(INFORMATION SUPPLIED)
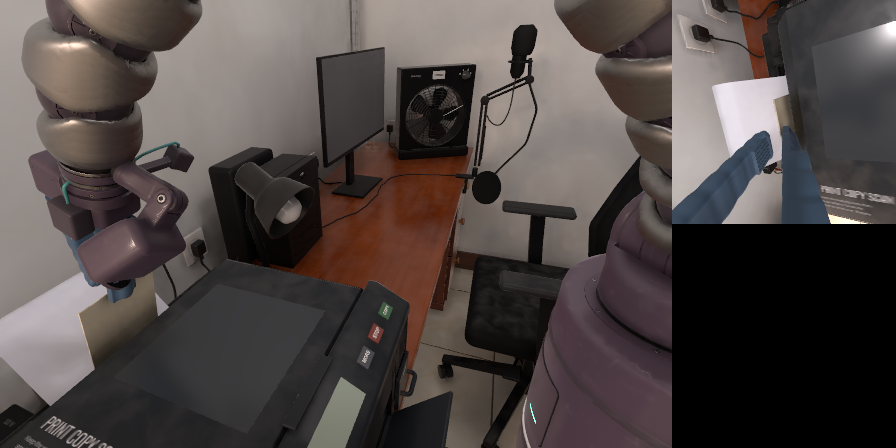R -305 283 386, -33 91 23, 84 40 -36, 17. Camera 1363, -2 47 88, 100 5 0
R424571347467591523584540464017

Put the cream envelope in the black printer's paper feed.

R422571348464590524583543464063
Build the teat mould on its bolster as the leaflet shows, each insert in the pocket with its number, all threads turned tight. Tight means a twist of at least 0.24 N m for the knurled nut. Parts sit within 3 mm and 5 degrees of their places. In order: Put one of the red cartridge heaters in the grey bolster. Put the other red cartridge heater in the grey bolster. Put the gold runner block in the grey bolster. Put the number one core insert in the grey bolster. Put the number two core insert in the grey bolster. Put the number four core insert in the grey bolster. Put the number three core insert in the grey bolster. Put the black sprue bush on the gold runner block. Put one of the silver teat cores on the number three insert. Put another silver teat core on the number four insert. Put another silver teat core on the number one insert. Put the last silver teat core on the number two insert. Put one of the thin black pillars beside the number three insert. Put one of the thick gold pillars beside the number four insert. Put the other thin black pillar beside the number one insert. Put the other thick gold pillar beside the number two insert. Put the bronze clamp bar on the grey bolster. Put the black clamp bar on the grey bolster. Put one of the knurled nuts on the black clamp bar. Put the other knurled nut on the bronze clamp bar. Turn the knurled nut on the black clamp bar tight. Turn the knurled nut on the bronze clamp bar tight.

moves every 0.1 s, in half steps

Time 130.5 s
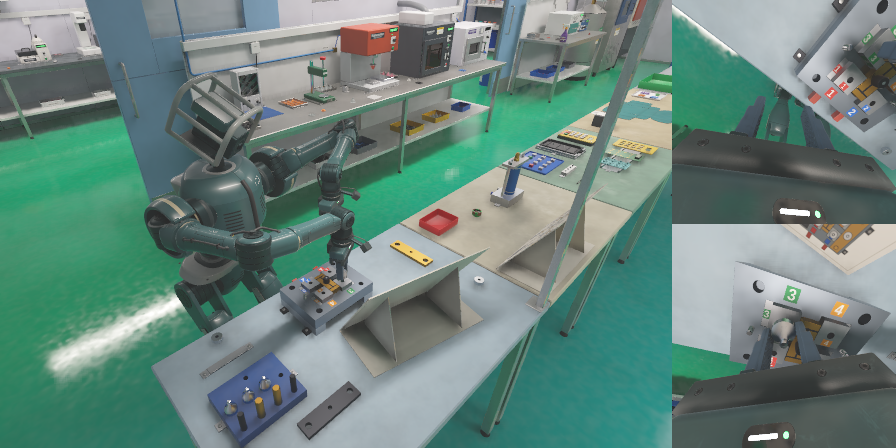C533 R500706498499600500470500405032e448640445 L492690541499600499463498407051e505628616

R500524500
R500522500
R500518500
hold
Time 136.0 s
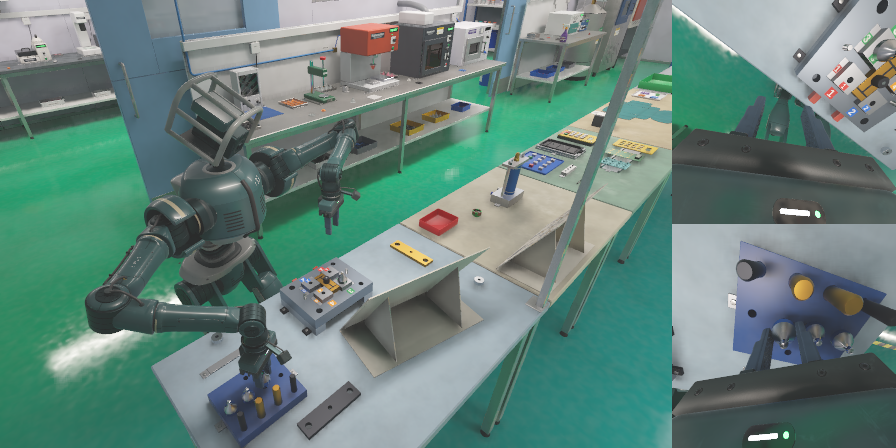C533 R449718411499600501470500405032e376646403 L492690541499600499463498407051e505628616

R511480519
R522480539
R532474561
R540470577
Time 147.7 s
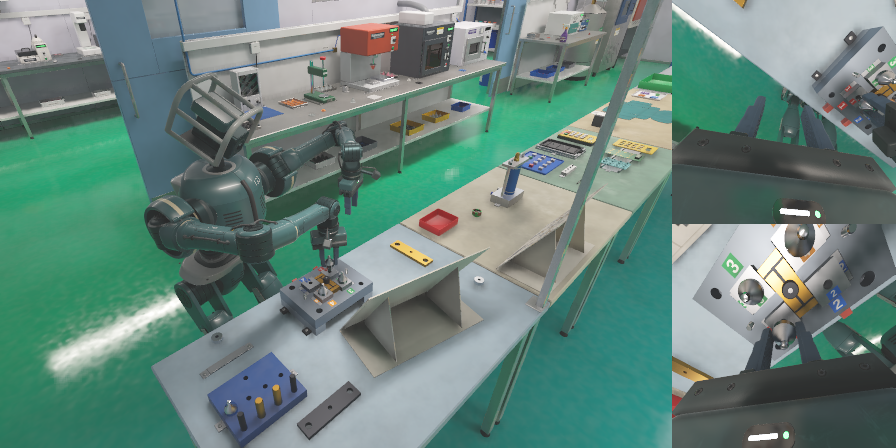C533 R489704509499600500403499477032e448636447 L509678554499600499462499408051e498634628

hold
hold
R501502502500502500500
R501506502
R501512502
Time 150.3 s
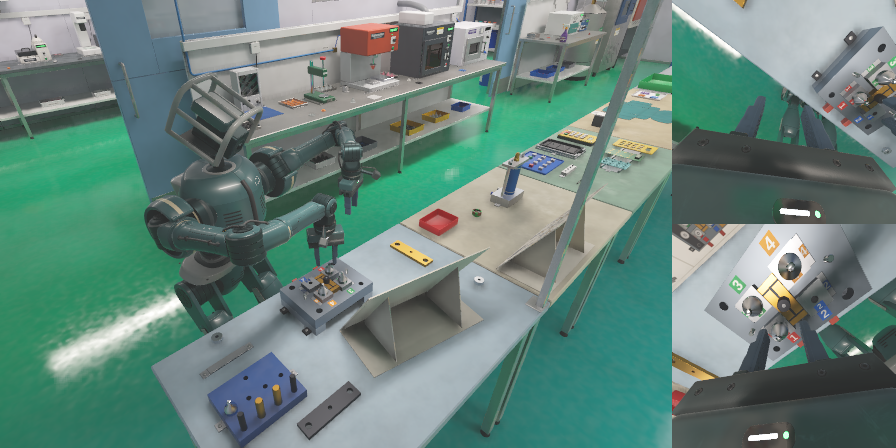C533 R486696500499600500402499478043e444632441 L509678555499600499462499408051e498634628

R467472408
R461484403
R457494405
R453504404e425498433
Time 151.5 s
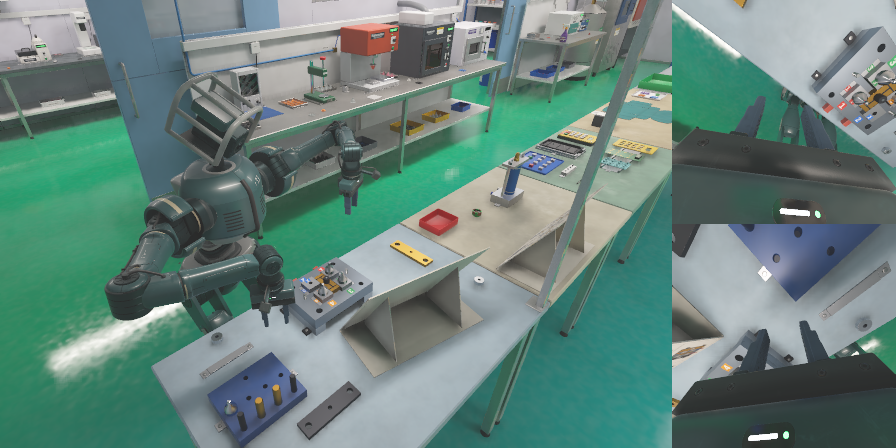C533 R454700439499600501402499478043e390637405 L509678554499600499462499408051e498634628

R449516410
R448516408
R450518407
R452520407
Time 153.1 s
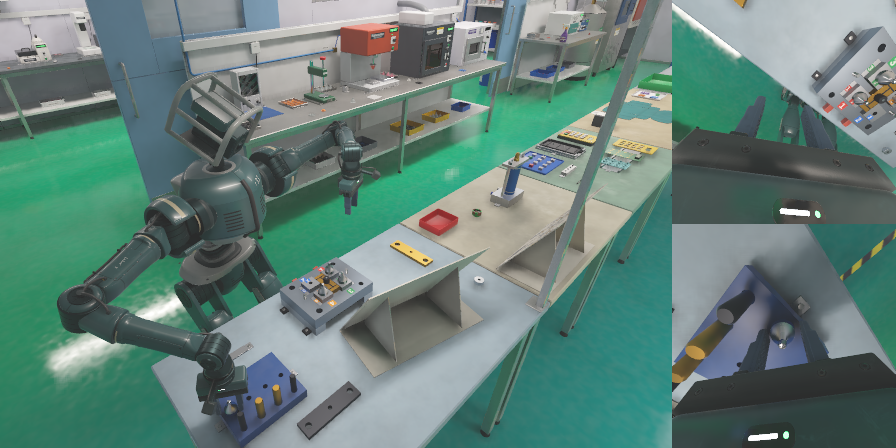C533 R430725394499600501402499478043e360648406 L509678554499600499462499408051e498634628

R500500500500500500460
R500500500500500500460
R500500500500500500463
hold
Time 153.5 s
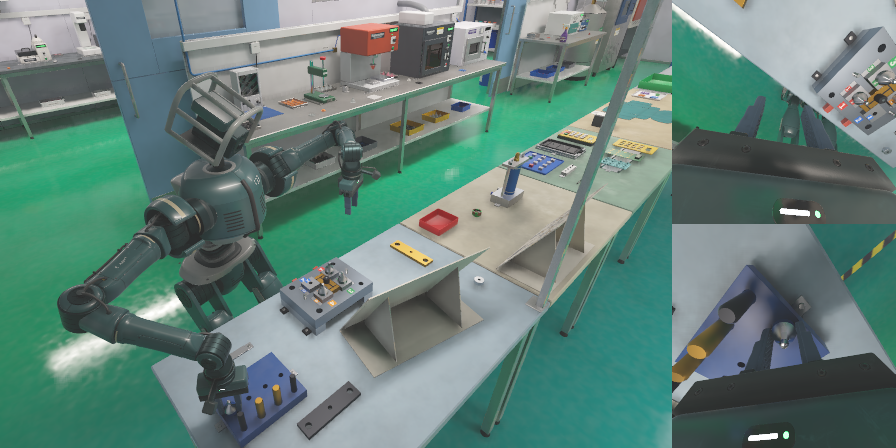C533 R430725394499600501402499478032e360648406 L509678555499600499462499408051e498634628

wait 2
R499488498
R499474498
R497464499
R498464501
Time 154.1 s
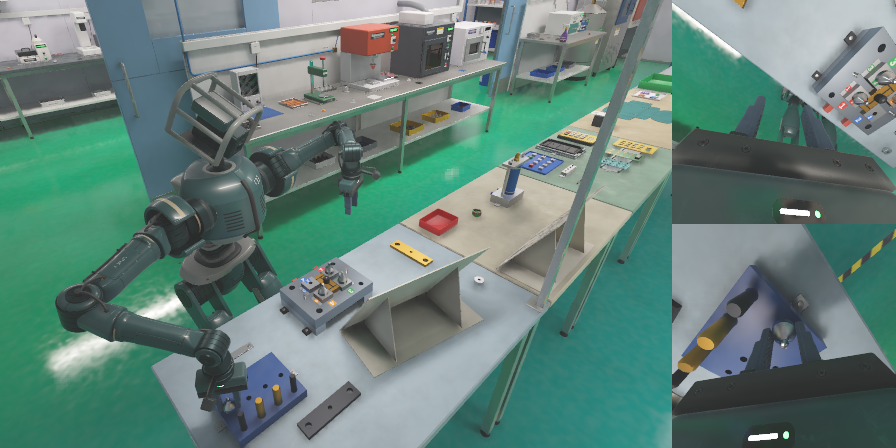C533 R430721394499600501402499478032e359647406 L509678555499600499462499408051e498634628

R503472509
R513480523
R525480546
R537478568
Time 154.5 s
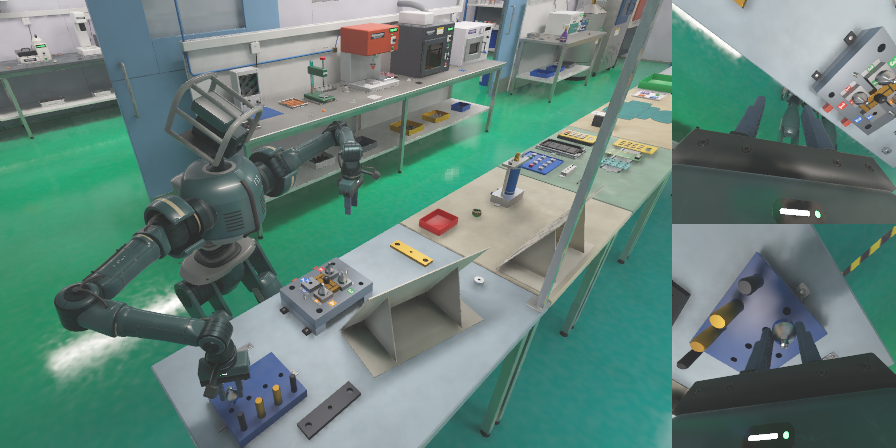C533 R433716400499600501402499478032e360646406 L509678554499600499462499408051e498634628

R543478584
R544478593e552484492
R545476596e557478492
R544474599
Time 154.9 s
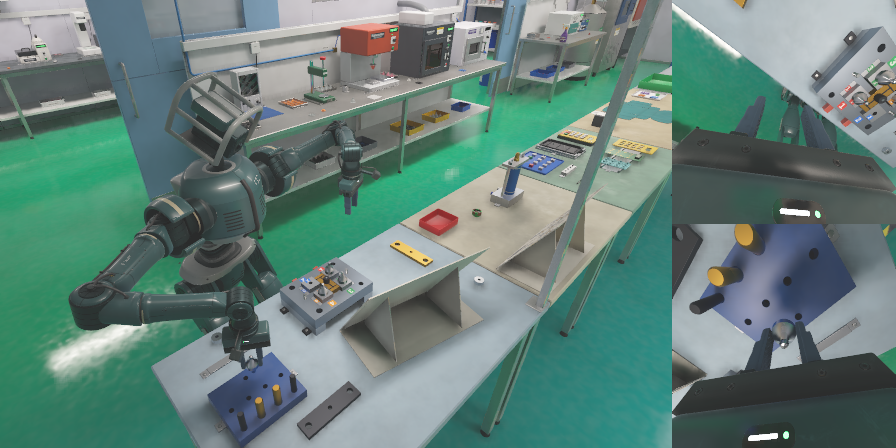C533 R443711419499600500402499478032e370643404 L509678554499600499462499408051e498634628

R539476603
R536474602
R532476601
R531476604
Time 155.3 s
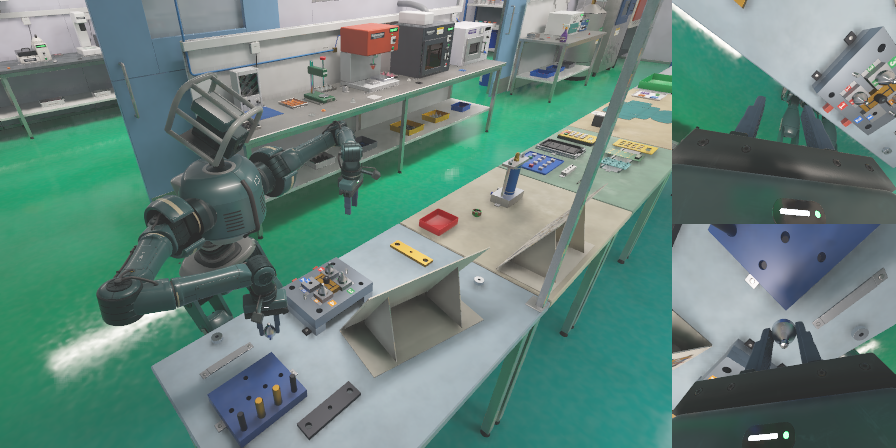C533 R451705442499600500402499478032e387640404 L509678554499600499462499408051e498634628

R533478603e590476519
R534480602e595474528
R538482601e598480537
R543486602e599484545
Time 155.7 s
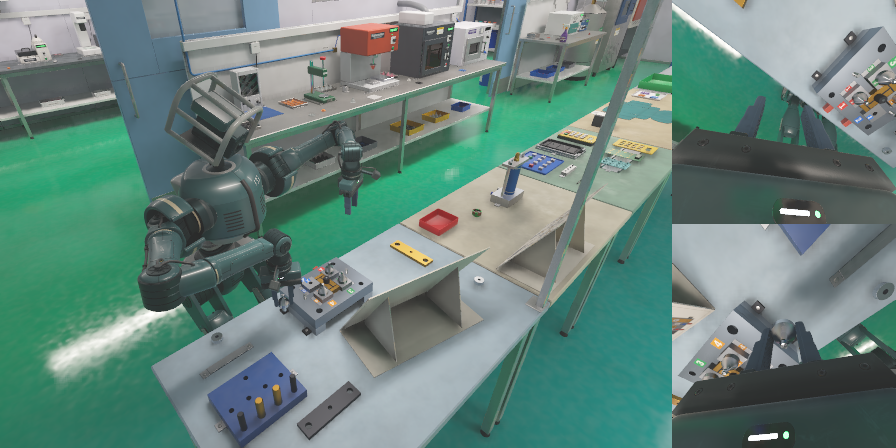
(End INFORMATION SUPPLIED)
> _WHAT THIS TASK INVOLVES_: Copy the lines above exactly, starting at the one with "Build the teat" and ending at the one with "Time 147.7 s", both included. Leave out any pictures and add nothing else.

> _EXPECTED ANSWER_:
Build the teat mould on its bolster as the leaflet shows, each insert in the pocket with its number, all threads turned tight. Tight means a twist of at least 0.24 N m for the knurled nut. Parts sit within 3 mm and 5 degrees of their places. In order: Put one of the red cartridge heaters in the grey bolster. Put the other red cartridge heater in the grey bolster. Put the gold runner block in the grey bolster. Put the number one core insert in the grey bolster. Put the number two core insert in the grey bolster. Put the number four core insert in the grey bolster. Put the number three core insert in the grey bolster. Put the black sprue bush on the gold runner block. Put one of the silver teat cores on the number three insert. Put another silver teat core on the number four insert. Put another silver teat core on the number one insert. Put the last silver teat core on the number two insert. Put one of the thin black pillars beside the number three insert. Put one of the thick gold pillars beside the number four insert. Put the other thin black pillar beside the number one insert. Put the other thick gold pillar beside the number two insert. Put the bronze clamp bar on the grey bolster. Put the black clamp bar on the grey bolster. Put one of the knurled nuts on the black clamp bar. Put the other knurled nut on the bronze clamp bar. Turn the knurled nut on the black clamp bar tight. Turn the knurled nut on the bronze clamp bar tight.

moves every 0.1 s, in half steps

Time 130.5 s
C533 R500706498499600500470500405032e448640445 L492690541499600499463498407051e505628616

R500524500
R500522500
R500518500
hold
Time 136.0 s
C533 R449718411499600501470500405032e376646403 L492690541499600499463498407051e505628616

R511480519
R522480539
R532474561
R540470577
Time 147.7 s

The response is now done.